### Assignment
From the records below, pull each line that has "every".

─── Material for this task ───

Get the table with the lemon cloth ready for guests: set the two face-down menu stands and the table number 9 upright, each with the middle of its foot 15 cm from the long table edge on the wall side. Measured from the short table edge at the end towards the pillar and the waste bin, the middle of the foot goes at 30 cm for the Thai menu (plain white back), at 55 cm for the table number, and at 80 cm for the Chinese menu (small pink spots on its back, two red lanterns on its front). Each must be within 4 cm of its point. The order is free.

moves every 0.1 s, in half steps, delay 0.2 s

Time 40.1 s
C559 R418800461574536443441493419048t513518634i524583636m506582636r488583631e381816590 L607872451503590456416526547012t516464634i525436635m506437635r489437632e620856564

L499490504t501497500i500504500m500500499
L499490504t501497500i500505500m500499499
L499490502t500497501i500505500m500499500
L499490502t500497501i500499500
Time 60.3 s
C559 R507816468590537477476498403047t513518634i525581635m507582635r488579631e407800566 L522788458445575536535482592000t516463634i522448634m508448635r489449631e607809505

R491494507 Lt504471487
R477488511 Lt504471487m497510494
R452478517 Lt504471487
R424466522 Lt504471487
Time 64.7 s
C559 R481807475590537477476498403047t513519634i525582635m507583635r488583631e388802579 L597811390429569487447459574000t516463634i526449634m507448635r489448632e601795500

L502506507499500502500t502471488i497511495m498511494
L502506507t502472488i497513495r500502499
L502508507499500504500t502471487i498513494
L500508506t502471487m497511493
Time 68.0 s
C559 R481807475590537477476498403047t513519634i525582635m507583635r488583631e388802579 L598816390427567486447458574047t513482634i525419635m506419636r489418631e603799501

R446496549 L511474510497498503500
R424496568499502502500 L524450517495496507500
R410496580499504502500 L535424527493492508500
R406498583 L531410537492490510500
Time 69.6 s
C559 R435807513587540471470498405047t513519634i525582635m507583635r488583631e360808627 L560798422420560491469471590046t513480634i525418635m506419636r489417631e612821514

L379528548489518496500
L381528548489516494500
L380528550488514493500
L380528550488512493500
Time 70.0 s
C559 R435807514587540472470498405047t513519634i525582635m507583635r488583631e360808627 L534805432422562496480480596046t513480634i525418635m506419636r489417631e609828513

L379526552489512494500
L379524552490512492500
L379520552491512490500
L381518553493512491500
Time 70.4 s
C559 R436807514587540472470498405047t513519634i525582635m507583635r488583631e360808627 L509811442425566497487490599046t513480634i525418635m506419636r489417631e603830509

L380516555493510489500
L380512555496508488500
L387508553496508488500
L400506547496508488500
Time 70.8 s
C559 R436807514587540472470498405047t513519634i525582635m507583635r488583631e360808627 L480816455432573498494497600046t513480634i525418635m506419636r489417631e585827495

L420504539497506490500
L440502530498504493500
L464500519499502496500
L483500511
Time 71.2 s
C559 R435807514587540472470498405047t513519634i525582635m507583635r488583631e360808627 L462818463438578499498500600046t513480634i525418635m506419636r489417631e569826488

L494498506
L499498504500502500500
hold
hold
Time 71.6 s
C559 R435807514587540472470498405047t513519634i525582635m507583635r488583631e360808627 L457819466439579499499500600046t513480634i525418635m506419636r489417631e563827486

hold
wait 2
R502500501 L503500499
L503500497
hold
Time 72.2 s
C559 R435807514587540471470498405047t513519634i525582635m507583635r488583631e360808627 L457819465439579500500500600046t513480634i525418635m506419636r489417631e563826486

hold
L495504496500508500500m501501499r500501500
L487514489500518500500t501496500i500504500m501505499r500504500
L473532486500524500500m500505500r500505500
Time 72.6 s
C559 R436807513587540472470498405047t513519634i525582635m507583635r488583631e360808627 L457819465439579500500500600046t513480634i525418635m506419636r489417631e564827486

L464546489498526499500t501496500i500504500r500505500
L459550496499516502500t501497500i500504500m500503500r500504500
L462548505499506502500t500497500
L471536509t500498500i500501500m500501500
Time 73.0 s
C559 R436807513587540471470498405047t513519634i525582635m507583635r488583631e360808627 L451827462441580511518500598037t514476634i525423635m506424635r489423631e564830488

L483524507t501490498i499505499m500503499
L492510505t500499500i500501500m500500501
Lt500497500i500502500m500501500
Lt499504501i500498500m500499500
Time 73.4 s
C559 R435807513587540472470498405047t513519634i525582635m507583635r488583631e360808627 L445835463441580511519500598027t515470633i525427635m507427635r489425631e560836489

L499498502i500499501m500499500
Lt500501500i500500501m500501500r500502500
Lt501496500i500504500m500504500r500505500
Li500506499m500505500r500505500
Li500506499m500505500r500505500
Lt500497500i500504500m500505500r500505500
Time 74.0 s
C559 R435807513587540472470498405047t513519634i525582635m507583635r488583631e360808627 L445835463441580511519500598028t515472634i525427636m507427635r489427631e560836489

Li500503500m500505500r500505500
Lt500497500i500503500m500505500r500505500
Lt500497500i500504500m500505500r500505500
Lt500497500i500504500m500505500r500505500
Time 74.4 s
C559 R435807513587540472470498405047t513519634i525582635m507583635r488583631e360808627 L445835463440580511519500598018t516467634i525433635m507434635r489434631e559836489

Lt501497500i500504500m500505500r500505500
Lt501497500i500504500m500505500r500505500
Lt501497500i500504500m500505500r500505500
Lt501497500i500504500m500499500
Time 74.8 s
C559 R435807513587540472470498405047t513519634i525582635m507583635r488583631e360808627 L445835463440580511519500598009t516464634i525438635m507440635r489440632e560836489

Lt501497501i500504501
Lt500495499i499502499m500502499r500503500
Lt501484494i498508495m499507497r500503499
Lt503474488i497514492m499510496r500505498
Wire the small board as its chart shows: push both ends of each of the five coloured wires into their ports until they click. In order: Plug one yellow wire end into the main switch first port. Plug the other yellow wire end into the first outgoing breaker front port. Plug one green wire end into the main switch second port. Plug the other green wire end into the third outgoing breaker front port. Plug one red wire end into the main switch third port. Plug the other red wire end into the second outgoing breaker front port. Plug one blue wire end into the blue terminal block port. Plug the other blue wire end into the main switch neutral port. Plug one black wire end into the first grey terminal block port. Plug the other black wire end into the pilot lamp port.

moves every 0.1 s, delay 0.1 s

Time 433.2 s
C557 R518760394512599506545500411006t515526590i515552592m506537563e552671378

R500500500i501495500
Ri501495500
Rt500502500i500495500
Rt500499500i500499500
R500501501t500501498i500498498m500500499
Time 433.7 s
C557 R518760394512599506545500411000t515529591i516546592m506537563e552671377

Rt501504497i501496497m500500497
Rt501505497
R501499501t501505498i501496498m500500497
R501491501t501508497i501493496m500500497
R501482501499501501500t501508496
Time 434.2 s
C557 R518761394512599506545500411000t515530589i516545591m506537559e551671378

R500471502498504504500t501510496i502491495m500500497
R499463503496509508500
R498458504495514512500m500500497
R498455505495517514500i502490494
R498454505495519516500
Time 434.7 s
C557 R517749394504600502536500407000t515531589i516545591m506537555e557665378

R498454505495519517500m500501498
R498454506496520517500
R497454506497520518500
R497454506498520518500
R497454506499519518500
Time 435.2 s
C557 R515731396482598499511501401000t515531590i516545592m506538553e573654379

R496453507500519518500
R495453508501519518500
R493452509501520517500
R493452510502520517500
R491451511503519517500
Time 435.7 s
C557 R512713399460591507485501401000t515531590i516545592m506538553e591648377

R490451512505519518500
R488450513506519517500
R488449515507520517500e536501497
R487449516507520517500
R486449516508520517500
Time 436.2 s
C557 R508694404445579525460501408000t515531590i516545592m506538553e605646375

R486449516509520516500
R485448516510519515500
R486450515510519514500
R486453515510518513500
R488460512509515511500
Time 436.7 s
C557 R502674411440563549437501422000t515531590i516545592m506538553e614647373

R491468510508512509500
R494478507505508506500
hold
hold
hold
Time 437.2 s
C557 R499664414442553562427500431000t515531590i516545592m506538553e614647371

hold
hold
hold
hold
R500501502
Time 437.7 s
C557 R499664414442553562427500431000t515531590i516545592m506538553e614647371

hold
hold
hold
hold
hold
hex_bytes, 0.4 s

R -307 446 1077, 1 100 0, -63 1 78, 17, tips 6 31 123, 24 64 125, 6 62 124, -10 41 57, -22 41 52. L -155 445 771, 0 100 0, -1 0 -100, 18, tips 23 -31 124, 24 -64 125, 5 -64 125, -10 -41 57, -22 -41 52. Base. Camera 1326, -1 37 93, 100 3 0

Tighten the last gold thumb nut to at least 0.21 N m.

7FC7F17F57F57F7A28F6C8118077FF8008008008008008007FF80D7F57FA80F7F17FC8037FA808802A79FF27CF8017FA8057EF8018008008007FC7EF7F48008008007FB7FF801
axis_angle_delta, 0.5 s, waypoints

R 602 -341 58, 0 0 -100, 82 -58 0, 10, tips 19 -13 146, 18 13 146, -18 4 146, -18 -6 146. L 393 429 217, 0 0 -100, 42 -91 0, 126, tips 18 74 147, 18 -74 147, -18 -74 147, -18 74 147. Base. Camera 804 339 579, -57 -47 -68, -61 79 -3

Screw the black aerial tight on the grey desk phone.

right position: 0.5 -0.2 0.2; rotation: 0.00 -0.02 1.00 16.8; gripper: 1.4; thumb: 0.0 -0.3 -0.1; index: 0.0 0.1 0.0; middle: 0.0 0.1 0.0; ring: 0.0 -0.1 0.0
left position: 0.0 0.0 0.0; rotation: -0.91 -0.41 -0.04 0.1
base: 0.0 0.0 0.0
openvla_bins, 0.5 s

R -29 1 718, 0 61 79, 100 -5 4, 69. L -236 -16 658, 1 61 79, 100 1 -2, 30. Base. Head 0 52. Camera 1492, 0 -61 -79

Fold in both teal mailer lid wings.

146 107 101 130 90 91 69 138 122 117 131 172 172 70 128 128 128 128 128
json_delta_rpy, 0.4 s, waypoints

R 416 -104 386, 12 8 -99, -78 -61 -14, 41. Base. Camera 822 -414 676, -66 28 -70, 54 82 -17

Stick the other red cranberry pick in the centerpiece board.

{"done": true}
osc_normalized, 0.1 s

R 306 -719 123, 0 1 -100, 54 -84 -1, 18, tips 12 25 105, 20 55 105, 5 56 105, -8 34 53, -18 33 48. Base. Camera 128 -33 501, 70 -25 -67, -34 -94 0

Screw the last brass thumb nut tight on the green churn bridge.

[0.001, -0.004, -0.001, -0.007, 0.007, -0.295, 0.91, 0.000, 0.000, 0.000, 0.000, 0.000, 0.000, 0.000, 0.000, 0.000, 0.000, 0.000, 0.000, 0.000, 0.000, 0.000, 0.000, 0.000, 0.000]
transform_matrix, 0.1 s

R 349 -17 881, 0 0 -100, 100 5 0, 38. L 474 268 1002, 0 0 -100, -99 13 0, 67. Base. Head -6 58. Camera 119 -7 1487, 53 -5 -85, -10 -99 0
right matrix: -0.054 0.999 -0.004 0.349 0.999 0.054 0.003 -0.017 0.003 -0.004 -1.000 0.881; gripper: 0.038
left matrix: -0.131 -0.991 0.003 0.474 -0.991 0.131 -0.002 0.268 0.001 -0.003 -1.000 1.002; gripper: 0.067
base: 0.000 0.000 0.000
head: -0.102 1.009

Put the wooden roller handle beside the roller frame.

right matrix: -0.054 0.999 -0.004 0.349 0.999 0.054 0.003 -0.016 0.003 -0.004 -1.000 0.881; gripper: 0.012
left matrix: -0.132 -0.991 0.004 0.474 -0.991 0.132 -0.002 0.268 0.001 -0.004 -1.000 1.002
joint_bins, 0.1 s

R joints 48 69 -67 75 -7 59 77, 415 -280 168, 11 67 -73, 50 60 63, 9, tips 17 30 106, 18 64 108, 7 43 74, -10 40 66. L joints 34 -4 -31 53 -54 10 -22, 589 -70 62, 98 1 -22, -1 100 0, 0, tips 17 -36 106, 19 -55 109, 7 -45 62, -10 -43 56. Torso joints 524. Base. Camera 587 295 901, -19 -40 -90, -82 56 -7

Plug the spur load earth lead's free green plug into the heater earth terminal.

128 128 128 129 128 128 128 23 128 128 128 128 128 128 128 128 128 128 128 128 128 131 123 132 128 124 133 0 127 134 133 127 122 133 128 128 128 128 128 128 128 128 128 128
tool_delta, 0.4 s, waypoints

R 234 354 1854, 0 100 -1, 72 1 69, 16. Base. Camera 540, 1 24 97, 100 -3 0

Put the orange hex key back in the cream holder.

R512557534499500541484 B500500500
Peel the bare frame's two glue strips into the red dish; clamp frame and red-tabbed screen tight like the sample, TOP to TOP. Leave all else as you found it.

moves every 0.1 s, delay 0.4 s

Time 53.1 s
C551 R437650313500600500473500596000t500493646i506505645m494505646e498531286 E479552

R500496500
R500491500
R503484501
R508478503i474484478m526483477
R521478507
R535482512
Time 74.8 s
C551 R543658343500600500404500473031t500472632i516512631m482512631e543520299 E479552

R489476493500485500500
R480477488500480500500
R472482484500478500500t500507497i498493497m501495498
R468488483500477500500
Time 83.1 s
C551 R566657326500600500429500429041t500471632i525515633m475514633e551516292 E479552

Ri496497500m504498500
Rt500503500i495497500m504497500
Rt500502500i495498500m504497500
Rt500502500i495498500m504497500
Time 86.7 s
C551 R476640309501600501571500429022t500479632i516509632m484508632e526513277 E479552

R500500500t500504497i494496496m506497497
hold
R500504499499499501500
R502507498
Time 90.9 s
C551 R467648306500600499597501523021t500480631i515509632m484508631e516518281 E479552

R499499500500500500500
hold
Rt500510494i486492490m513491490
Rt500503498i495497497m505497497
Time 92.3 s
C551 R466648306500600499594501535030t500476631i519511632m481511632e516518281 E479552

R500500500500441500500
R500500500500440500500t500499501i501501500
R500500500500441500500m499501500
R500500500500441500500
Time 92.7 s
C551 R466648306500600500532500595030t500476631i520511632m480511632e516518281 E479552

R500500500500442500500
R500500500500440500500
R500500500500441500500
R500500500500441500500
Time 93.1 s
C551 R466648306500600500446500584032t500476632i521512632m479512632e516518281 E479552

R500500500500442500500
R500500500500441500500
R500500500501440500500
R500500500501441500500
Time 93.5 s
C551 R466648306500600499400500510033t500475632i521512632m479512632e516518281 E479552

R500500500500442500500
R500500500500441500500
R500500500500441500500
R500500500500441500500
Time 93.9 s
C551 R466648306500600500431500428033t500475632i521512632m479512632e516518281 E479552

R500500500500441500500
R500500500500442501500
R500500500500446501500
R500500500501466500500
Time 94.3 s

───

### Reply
moves every 0.1 s, in half steps, delay 0.2 s
moves every 0.1 s, delay 0.1 s
moves every 0.1 s, delay 0.4 s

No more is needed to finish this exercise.